Academic researchers have extended and critiqued the ProPublica analysis. Dressel and Farid (2018) found that human predictions of recidivism were no more accurate than COMPAS and were similarly racially biased — suggesting that the question is not whether to use algorithmic prediction but how to design and validate any prediction tool, algorithmic or human. Flores, Bechtel, and Lowenkamp (2016) challenged aspects of ProPublica's methodology. Multiple researchers have examined COMPAS and comparable tools across different jurisdictions, generally finding similar patterns of racial disparity.

The COMPAS controversy has not resulted in COMPAS being withdrawn from use. The tool continues to be used in criminal justice contexts across the United States. This is itself a form of accountability failure: extensive documentation of racial disparities has not prevented continued deployment.


Lessons for AI Auditing Practice

  1. Output auditing is a viable methodology when model access is denied. Public records, outcome data, and rigorous statistical analysis can support meaningful external assessment of AI system fairness properties. This approach should be in the toolkit of researchers, journalists, and advocacy organizations.

  2. Fairness metric selection is a normative, not technical, judgment.

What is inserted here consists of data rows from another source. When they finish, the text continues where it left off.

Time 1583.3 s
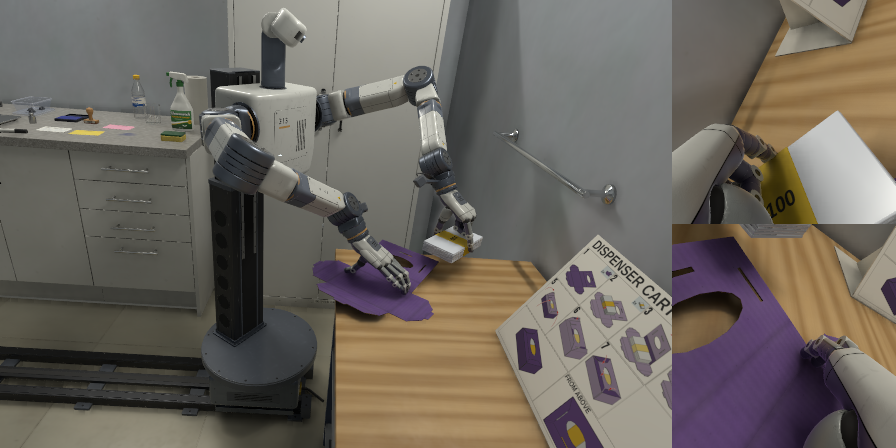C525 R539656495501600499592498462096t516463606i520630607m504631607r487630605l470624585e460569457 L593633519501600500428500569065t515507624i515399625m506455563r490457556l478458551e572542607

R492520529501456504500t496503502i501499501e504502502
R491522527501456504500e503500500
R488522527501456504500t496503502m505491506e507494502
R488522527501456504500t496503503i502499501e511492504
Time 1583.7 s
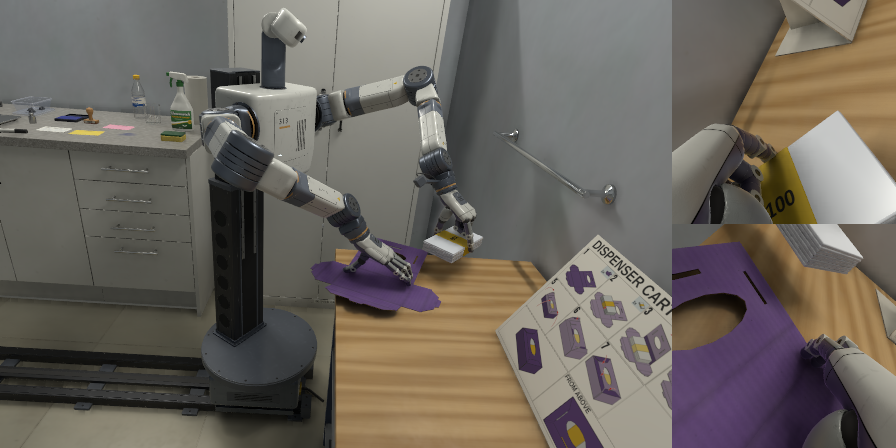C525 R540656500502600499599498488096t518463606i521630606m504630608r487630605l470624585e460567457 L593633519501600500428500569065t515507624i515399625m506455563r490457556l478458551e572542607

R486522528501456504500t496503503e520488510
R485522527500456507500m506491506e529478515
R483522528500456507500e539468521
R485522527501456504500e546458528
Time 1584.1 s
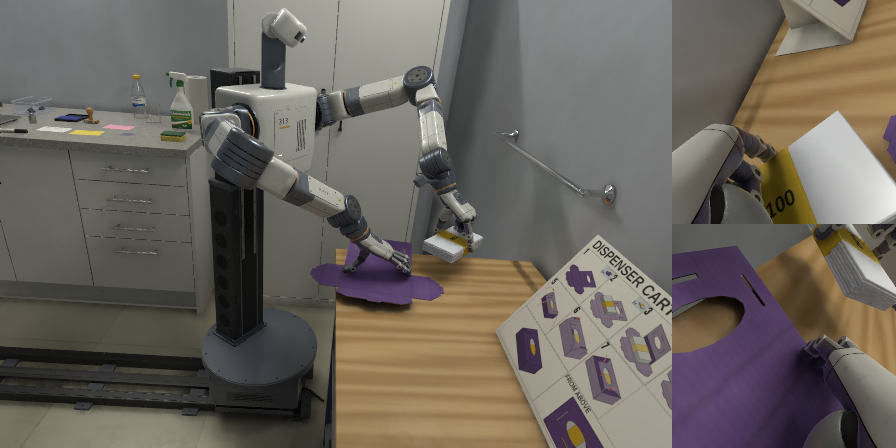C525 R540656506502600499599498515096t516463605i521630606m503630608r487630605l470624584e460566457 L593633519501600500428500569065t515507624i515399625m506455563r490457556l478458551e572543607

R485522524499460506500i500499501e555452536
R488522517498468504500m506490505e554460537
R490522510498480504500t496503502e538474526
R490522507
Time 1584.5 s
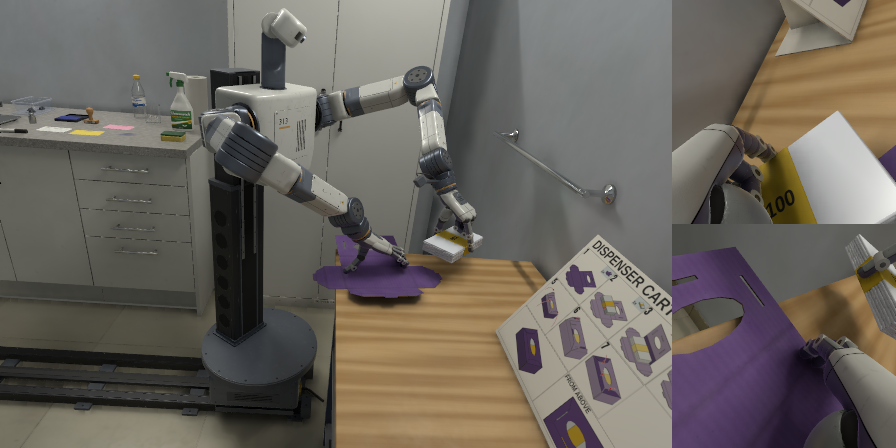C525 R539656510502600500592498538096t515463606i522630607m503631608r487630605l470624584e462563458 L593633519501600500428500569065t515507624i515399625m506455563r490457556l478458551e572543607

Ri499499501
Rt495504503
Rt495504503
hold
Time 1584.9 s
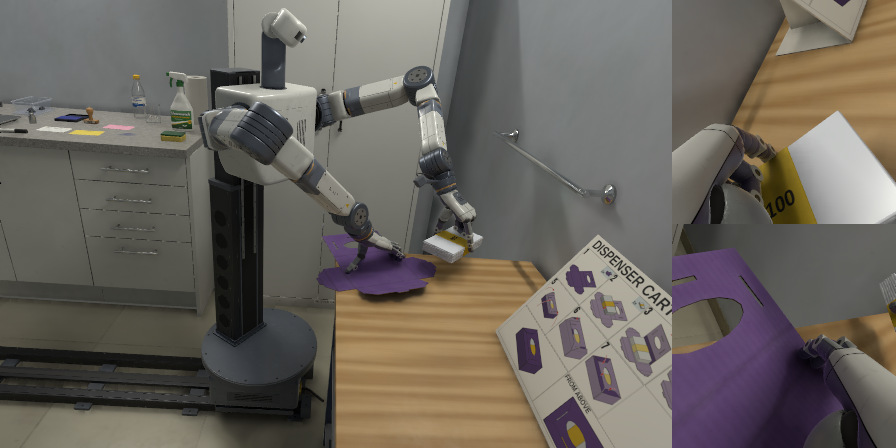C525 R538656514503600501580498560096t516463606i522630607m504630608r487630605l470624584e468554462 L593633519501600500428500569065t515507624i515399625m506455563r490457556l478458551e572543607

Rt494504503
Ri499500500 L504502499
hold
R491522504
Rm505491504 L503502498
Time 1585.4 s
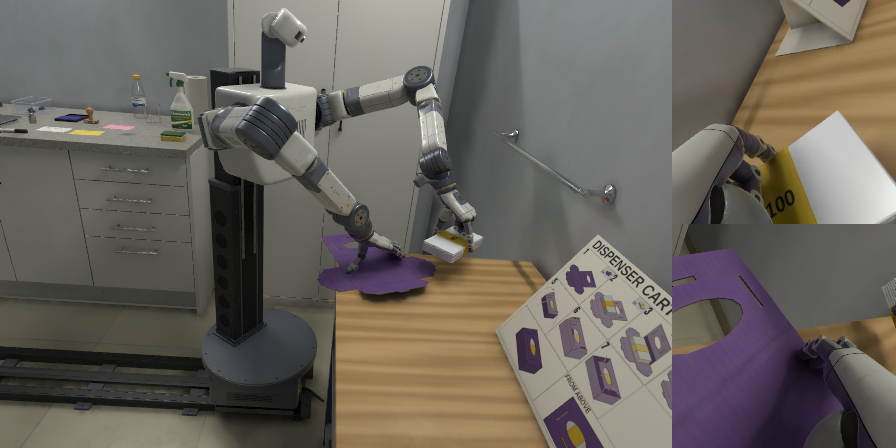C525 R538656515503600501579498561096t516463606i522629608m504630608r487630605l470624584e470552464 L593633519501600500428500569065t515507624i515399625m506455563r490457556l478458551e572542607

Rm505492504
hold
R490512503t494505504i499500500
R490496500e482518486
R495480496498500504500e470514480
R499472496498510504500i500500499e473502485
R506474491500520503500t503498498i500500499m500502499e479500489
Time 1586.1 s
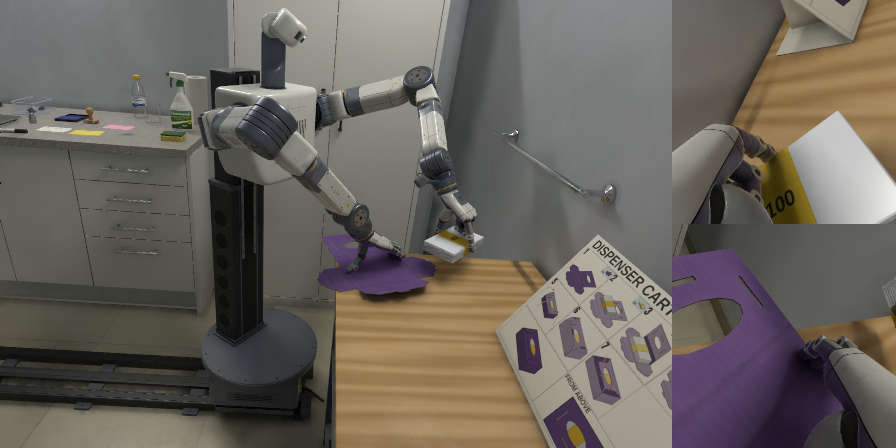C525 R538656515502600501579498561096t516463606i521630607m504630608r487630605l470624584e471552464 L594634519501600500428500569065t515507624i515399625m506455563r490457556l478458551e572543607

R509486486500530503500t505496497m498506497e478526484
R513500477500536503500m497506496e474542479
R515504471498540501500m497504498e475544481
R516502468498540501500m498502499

Auditors must specify which fairness metric they are applying and justify that choice in the deployment context. Reporting only one metric — when multiple metrics are legitimate and can give different verdicts — is incomplete and potentially misleading.

  3. Output-only audits have fundamental limitations. They cannot identify the source of disparities, and they require outcome data that may not be available. Full technical audits — requiring model access — remain the gold standard.

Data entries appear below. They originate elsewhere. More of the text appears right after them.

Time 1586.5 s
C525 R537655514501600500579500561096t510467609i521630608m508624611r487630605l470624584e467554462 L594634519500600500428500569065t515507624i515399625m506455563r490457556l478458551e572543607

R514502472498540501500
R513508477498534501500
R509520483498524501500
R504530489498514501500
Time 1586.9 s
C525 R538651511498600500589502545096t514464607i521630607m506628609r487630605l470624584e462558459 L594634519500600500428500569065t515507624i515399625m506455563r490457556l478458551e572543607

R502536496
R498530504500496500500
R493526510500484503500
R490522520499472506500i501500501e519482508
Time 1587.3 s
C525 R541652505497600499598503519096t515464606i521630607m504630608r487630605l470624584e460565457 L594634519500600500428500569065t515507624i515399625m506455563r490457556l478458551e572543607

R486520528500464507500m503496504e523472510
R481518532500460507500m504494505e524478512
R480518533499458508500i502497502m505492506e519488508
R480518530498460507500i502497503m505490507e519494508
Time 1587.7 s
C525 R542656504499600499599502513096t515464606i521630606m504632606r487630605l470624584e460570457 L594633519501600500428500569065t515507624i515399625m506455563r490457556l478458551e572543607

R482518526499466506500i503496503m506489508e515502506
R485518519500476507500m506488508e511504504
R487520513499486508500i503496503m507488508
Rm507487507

  4. Transparency of methodology is essential for credibility. ProPublica's decision to publish its data and methodology allowed its findings to be reproduced, critiqued, and extended. Audit credibility depends on transparency that allows independent verification.

  5. Documentation of disparities does not automatically produce remediation. The COMPAS controversy has not ended COMPAS's use. Accountability requires not just audit findings but mechanisms that translate findings into action — enforcement, litigation, regulatory requirements, or market pressure.


Discussion Questions

  1. ProPublica found that COMPAS produced higher false positive rates for Black defendants. Northpointe argued that COMPAS was calibrated — that the same score predicted the same probability of reoffending across racial groups. Both claims can be simultaneously true (due to the mathematical incompatibility of these fairness criteria). How should courts, lawmakers, and the public decide which fairness criterion is appropriate for criminal justice risk assessment?

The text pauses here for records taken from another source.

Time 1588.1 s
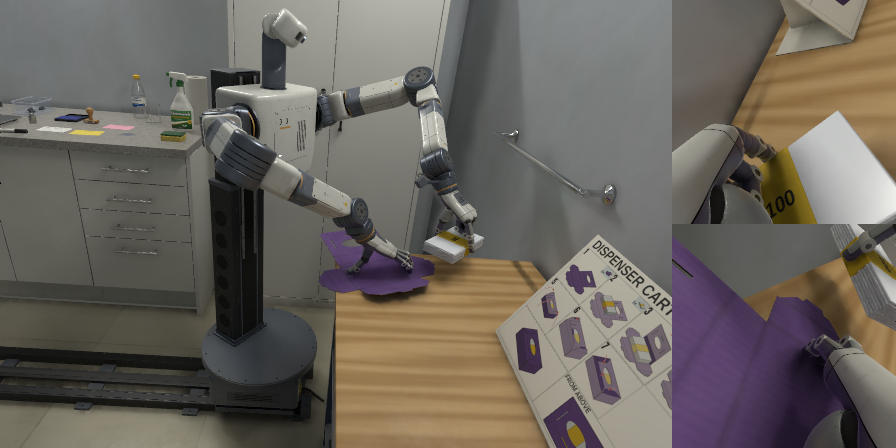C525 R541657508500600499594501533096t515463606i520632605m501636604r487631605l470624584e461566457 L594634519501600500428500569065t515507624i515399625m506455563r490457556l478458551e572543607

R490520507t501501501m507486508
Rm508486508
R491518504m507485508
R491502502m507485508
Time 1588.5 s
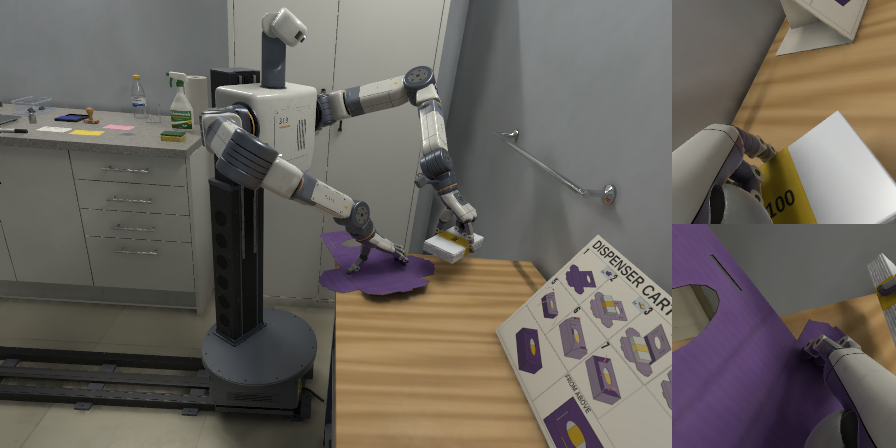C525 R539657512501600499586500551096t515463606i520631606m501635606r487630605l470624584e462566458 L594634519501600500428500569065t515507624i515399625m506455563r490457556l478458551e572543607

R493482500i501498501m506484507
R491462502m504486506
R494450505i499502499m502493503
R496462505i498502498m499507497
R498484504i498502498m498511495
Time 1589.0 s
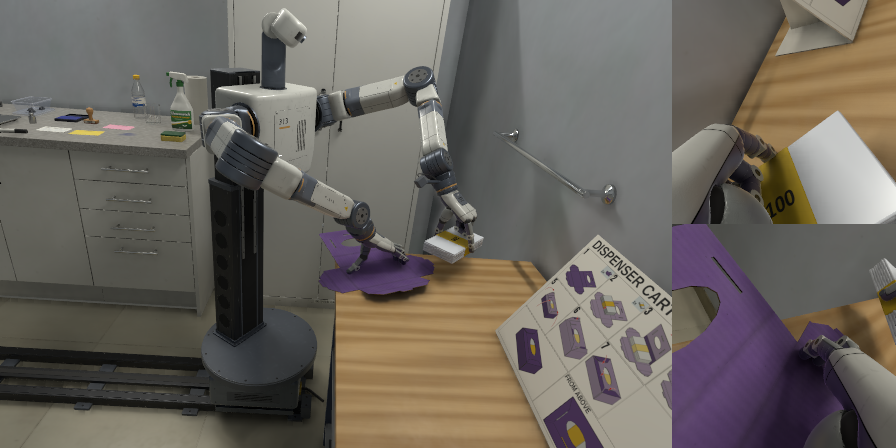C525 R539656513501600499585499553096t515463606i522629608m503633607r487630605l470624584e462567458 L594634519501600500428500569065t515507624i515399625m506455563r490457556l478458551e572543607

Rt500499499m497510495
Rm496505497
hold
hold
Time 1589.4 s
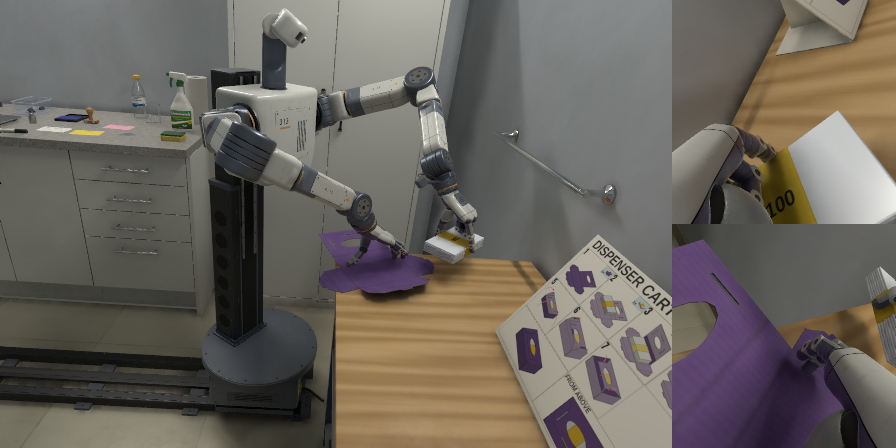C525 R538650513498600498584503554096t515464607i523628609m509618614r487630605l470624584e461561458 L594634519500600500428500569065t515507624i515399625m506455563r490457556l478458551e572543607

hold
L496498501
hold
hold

  2. ProPublica's analysis was feasible in Florida because of the state's relatively open public records laws and the availability of criminal history data. How would you conduct a comparable analysis in a jurisdiction with less open criminal records, or in a domain (such as employment or lending) where outcome data is not publicly available?

  3. The COMPAS controversy has not prevented continued widespread use of the tool. What accountability mechanisms would be necessary to ensure that documented algorithmic bias in high-stakes decision systems actually results in remediation or discontinuation?

  4. Dressel and Farid found that human prediction of recidivism was no more accurate than COMPAS and exhibited similar racial disparities. Does this finding undermine the case for algorithmic accountability? Or does it suggest that the problem of prediction bias is systemic and requires more fundamental reform?

  5. The ProPublica investigation was conducted by a journalistic organization, not a regulatory body or audit firm. What does this say about the current state of AI accountability mechanisms? What institutional infrastructure would need to exist for this kind of external AI assessment to be conducted systematically rather than episodically?